Levodopa-induced dyskinesia, one of the most frequent long-term side effects of antiparkinsonian therapy, is often attributed to denervation supersensitivity of dopamine receptors and perhaps more specifically the D-1 receptor. The available evidence based not only on clinico-pathological studies in patients but also on results of experiments performed on methyl-phenyl-tetrahydropyridine (MPTP)-treated monkeys suggests that the mechanisms may be more complex than heretofore believed.
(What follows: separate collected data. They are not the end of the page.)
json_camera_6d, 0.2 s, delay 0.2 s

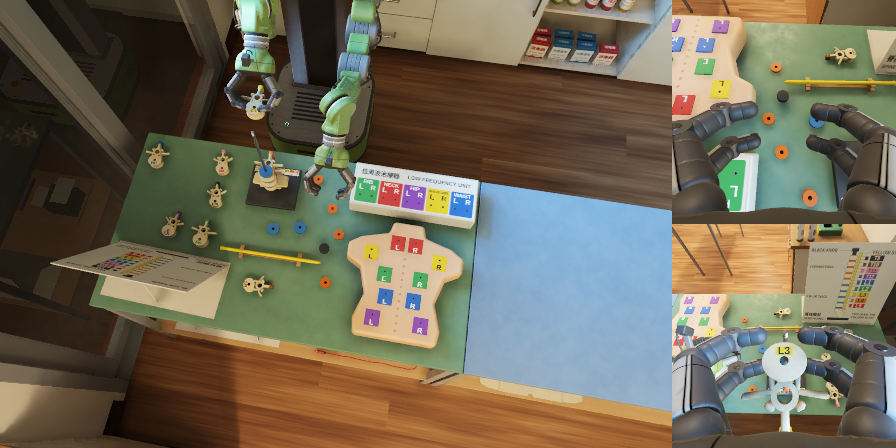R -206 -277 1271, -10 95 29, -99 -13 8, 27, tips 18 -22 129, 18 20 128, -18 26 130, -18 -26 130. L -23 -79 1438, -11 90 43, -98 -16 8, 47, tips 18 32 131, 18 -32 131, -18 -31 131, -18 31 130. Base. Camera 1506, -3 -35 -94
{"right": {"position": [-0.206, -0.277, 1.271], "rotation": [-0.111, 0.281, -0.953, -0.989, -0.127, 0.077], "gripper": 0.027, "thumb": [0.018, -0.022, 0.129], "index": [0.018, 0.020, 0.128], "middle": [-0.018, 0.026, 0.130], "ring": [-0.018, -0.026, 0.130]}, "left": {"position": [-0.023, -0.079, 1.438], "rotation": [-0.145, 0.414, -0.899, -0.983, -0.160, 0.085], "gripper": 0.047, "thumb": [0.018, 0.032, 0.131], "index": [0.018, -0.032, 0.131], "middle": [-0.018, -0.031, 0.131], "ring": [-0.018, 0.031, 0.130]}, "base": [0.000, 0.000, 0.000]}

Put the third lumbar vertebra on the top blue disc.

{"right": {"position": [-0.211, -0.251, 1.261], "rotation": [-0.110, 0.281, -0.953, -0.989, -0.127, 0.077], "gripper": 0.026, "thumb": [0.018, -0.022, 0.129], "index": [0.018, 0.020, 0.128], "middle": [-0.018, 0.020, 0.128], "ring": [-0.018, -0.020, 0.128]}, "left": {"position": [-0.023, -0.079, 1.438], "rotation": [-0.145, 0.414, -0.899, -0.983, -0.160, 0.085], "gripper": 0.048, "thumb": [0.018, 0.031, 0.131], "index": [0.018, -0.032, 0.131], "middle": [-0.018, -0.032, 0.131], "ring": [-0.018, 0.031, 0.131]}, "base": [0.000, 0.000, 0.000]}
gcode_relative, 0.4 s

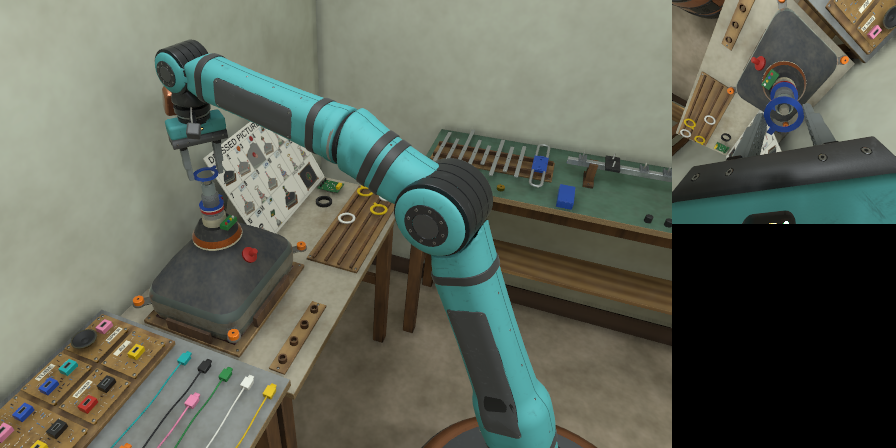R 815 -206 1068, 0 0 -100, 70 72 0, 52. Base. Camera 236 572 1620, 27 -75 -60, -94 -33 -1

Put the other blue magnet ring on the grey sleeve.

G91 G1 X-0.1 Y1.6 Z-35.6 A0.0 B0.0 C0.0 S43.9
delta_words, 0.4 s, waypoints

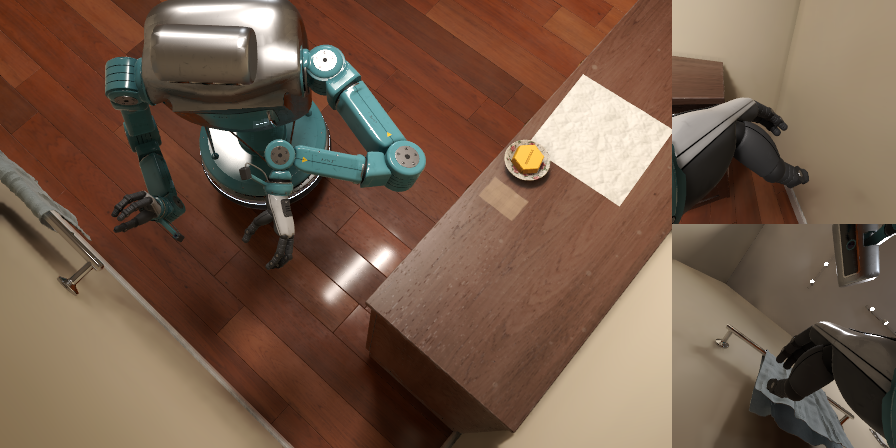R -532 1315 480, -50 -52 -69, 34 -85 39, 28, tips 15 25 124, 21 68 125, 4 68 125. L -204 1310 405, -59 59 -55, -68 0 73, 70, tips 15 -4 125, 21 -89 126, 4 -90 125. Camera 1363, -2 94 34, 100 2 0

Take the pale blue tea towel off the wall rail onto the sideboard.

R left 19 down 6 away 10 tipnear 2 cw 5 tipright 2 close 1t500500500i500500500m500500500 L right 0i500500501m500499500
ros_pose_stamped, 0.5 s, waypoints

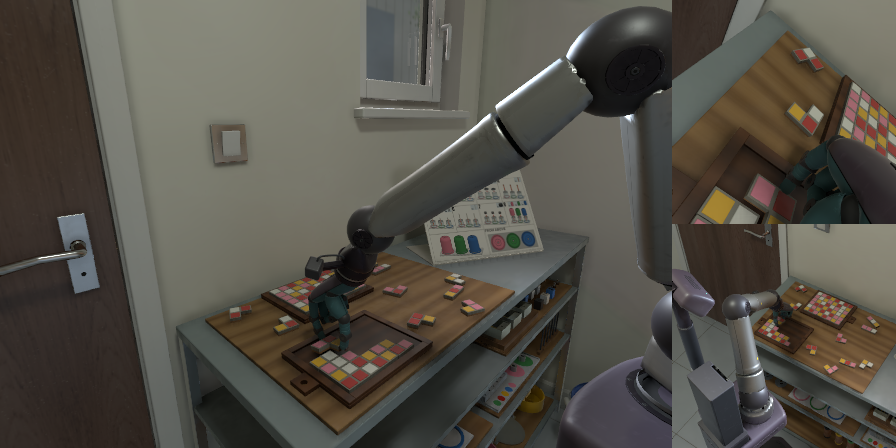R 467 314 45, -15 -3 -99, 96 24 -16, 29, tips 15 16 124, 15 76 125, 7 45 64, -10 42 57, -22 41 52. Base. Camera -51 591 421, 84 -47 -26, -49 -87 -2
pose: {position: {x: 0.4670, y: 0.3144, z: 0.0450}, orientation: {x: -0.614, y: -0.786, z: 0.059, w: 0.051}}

Thus it appears that no single receptor is the sole culprit, that some form of denervation supersensitivity is probably involved but not in the form of increased density of dopamine receptors. Moreover, other neurotransmitter systems must be considered such as GABA, excitatory aminoacids and peptides. The MPTP monkey model remains very useful for predicting the potential of new drugs for inducing dyskinesia. Such trials however must be performed in drug-naive animals.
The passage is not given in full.